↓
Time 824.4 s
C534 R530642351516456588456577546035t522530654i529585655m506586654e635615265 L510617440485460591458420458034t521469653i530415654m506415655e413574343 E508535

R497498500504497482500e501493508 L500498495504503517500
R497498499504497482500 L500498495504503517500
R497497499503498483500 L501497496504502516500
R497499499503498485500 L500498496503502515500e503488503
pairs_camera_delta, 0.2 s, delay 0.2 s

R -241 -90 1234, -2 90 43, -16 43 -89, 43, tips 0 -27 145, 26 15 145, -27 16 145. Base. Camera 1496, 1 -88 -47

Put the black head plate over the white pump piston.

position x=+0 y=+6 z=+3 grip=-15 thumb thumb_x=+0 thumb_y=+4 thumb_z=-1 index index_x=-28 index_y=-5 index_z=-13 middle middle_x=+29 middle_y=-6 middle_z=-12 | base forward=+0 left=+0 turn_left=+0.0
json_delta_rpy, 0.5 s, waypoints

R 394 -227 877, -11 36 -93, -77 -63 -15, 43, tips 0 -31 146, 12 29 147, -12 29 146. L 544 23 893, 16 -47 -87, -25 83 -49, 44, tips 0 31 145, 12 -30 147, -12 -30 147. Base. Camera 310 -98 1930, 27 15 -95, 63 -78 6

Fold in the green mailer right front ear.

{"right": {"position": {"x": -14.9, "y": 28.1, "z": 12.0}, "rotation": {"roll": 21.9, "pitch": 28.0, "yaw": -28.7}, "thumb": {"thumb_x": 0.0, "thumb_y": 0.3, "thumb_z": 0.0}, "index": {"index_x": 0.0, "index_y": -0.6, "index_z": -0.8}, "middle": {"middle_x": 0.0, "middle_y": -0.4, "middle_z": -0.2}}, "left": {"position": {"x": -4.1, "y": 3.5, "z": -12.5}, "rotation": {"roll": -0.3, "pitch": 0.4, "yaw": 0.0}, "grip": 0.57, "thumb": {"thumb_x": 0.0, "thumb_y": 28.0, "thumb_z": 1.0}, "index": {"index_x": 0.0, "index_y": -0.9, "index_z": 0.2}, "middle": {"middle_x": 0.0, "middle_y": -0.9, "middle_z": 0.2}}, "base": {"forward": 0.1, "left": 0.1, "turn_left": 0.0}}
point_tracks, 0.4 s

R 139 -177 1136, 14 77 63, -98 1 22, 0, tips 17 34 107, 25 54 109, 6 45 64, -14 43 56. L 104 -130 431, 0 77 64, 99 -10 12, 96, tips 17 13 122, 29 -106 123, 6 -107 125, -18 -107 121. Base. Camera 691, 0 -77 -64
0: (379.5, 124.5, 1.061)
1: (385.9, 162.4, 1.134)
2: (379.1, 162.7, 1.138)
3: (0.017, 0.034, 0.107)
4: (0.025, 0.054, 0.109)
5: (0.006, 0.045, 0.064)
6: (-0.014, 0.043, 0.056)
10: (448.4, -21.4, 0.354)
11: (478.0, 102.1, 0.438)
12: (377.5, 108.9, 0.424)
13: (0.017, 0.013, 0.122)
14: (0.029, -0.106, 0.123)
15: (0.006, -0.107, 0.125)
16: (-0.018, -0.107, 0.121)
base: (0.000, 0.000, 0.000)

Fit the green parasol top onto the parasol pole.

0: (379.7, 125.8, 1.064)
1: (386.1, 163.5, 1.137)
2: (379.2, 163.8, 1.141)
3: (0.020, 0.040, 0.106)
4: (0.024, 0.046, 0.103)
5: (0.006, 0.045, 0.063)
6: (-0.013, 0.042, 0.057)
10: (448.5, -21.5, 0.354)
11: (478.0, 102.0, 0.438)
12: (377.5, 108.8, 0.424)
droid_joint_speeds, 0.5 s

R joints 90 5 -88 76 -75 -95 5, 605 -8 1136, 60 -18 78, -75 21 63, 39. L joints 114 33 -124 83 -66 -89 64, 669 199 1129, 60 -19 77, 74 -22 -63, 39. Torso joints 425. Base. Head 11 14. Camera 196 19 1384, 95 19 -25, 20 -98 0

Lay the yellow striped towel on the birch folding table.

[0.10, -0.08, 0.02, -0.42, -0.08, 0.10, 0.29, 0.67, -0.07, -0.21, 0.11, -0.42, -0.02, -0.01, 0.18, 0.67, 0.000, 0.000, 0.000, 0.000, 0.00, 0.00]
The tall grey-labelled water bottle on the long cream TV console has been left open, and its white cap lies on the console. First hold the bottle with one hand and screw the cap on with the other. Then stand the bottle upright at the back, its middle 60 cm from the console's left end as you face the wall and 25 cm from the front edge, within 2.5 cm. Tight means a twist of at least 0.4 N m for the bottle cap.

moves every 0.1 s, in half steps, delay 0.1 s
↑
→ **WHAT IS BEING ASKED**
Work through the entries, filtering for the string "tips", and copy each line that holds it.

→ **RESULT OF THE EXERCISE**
R -241 -90 1234, -2 90 43, -16 43 -89, 43, tips 0 -27 145, 26 15 145, -27 16 145. Base. Camera 1496, 1 -88 -47
R 394 -227 877, -11 36 -93, -77 -63 -15, 43, tips 0 -31 146, 12 29 147, -12 29 146. L 544 23 893, 16 -47 -87, -25 83 -49, 44, tips 0 31 145, 12 -30 147, -12 -30 147. Base. Camera 310 -98 1930, 27 15 -95, 63 -78 6
R 139 -177 1136, 14 77 63, -98 1 22, 0, tips 17 34 107, 25 54 109, 6 45 64, -14 43 56. L 104 -130 431, 0 77 64, 99 -10 12, 96, tips 17 13 122, 29 -106 123, 6 -107 125, -18 -107 121. Base. Camera 691, 0 -77 -64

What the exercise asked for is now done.